А ведь после того, как спасатели достигнут отсека, придется еще взять образец атмосферы, проанализировать и воспроизвести ее, узнать требования, предъявляемые этими существами к давлению и силе тяжести, подготовить пострадавшего к эвакуации в Госпиталь и оказать ему первую помощь.
— Слишком долго, — сказал потрясенный Конвей. Вряд ли это существо, находящееся в таком плачевном состоянии, столько продержится. — Придется готовить помещение, не дожидаясь пациента. Другого выхода нет. Вот что мы будем делать…
Конвей приказал срочно сорвать настил на полу, чтобы обнажить гравитационные установки. Сам Конвей мало разбирался в этом, но он надеялся, что Гендрикс сможет приблизительно определить их мощность. В Галактике был известен лишь один способ регулировки гравитации. Если инопланетяне пользовались каким-то иным — тогда придется сдаться.
— Физические характеристики любого существа, — продолжал Конвей, — определяются образцами пищи, размером гравитационных установок и составом воздуха. Если мы соберем эти данные, то сможем воссоздать условия его жизни.
— Некоторые из летающих вокруг нас объектов могут оказаться контейнерами с пищей, — вмешалась вдруг Курседд.
— Что ж, это мысль, — согласился Конвей. — Но прежде всего следует найти и определить состав атмосферы на корабле. Таким образом мы узнаем кое-что об обмене веществ у пострадавшего и выясним, какие из контейнеров содержат пищу, а какие краску…

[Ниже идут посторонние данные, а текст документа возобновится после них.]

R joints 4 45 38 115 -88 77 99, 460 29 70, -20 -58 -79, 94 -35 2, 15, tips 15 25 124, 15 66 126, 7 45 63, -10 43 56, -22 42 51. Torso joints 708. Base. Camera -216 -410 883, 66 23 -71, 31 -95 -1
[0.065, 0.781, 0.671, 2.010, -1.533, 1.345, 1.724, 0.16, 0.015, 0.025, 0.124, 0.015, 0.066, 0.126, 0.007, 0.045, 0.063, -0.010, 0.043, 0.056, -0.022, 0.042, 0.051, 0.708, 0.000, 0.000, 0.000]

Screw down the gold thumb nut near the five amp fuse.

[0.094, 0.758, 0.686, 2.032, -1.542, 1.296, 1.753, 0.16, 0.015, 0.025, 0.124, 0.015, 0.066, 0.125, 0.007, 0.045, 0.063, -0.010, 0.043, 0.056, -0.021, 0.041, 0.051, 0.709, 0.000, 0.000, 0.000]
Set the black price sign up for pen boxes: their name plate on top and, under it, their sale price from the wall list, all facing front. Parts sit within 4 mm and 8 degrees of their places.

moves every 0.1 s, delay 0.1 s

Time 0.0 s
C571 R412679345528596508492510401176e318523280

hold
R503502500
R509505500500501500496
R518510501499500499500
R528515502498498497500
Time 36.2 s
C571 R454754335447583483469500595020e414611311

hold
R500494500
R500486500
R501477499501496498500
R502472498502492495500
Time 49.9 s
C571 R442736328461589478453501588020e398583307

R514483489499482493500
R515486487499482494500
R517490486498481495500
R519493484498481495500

Они тотчас же занялись поисками образца воздуха. В любом помещении корабля находится множество труб, но количество их даже в самых маленьких помещениях повергло Конвея в изумление. Если все отсеки разделялись герметическими дверями, тогда, значит, и трубы, подающие воздух в отсеки, должны иметь на входе и выходе клапаны, решил Конвей. Приходилось прослеживать отрезок каждой трубы до ее разрыва, где они могли убедиться, что данный кабель или труба не принадлежат к воздушной системе. Работа оказалась долгой, изнурительной, и Конвей со злостью глядел на механический ребус, от решения которого зависела жизнь пациента.
Прошло два часа и, наконец, круг поисков сузился до толстой трубы, которая, судя по всему, служила для отвода отработанного воздуха, и пучка тонких труб, по которым воздух поступал в отсек.

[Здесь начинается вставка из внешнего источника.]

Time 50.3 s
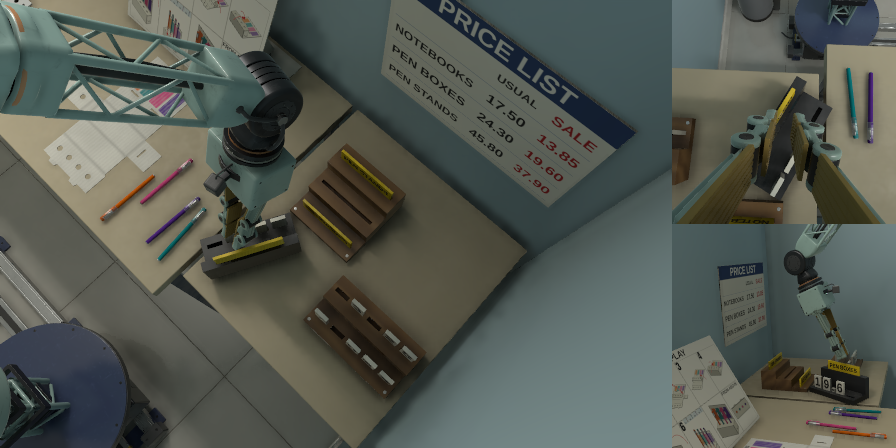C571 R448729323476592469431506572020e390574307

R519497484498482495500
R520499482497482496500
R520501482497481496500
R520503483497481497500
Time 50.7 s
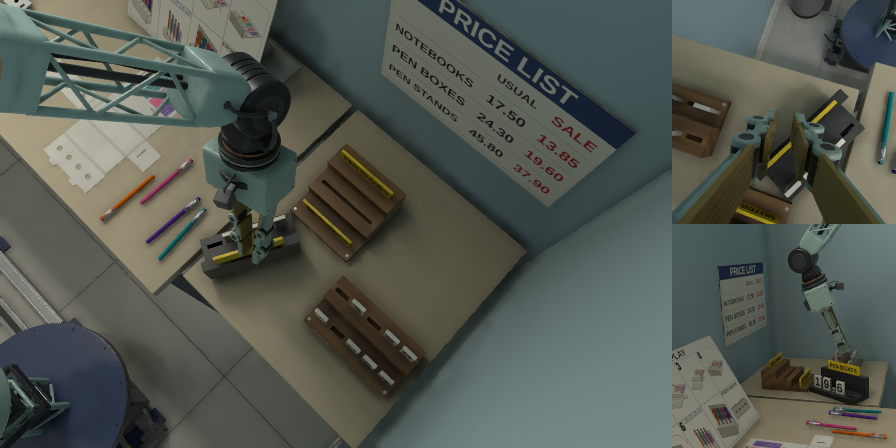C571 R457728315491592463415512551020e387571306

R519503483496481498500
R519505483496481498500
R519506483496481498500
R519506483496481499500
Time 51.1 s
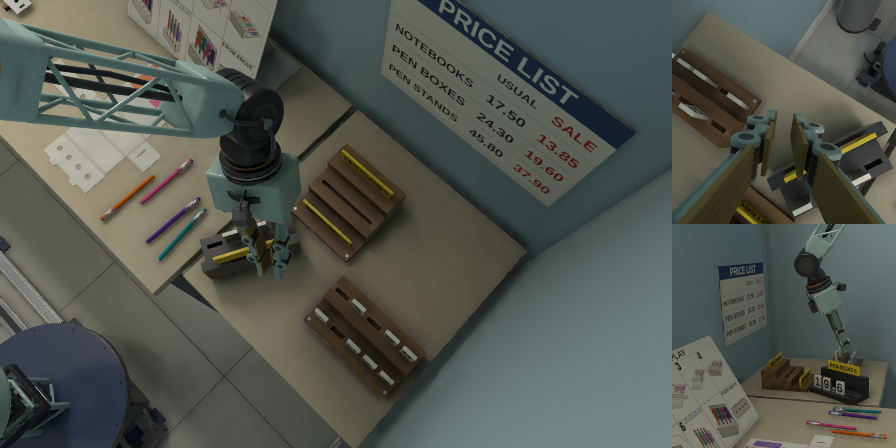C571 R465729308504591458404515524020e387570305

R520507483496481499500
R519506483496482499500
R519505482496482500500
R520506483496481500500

Питающих труб было целых семь!
— Существо, которому требуется семь различных химических… — начал Гендрикс и растерянно замолчал.
— Только по одной трубе подается основной компонент воздуха, — сказал Конвей. — По остальным идут необходимые добавочные элементы и инертные компоненты, подобные азоту в нашем воздухе. Если регулирующие клапаны не были перекрыты, когда в отсеке упало давление, мы сможем сказать, из чего состоял их воздух.
Конвей говорил уверенным тоном, но сам не чувствовал себя уверенно. Им овладели мрачные предчувствия. Тогда вперед вышла Курседд. Она достала из рабочей сумки маленький электрорезак, включила, сфокусировала пламя и осторожно подвела игольчатую струю к одной из семи входных трубок. Конвей подошел поближе с открытой пробиркой.
Из трубы вырвалась струя желтоватого пара, и Конвей инстинктивно отшатнулся. В пробирку почти ничего не попало, однако того, что в ней оказалось, было достаточно для анализа. Курседд принялась за следующую трубу.
— Судя по всему, это хлор, — сказала ДБЛФ, продолжая работу. — И если хлор является основным компонентом их атмосферы, мы сможем поместить его в модифицированную палату для ПВСЖ.
— Боюсь, что все будет не так просто, — ответил Конвей.
Не успел он закончить фразу, как из трубы вырвался фонтан белого пара, окутавшего комнату туманом. Курседд, не выпуская резака, отпрянула назад, и пар, соприкасаясь с пламенем, превратился в прозрачную жидкость, которая окружила спасателей дымящимися шарами. На вид шары были водяными. Конвей набрал жидкости в другую пробирку. Огонь резака, попав в струю газа, вырвавшегося из третьей трубы, ярко вспыхнул. Ошибиться было нельзя.
— Кислород, — сказала Курседд, облекая в слова мысль Конвея. — Или газ с высоким содержанием кислорода.
— Вода меня не смущает, — заметил Гендрикс. — Но ведь кислород с хлором представляют собой малопригодную для дыхания смесь.
— Согласен, — ответил Конвей. — Любое существо, дышащее кислородом, в несколько секунд погибает от хлора, и наоборот. Но может быть, один из этих элементов составляет лишь незначительную примесь в атмосфере. Может быть и другое: оба эти газа представляют собой лишь незначительные примеси, основного же компонента атмосферы мы пока на нашли.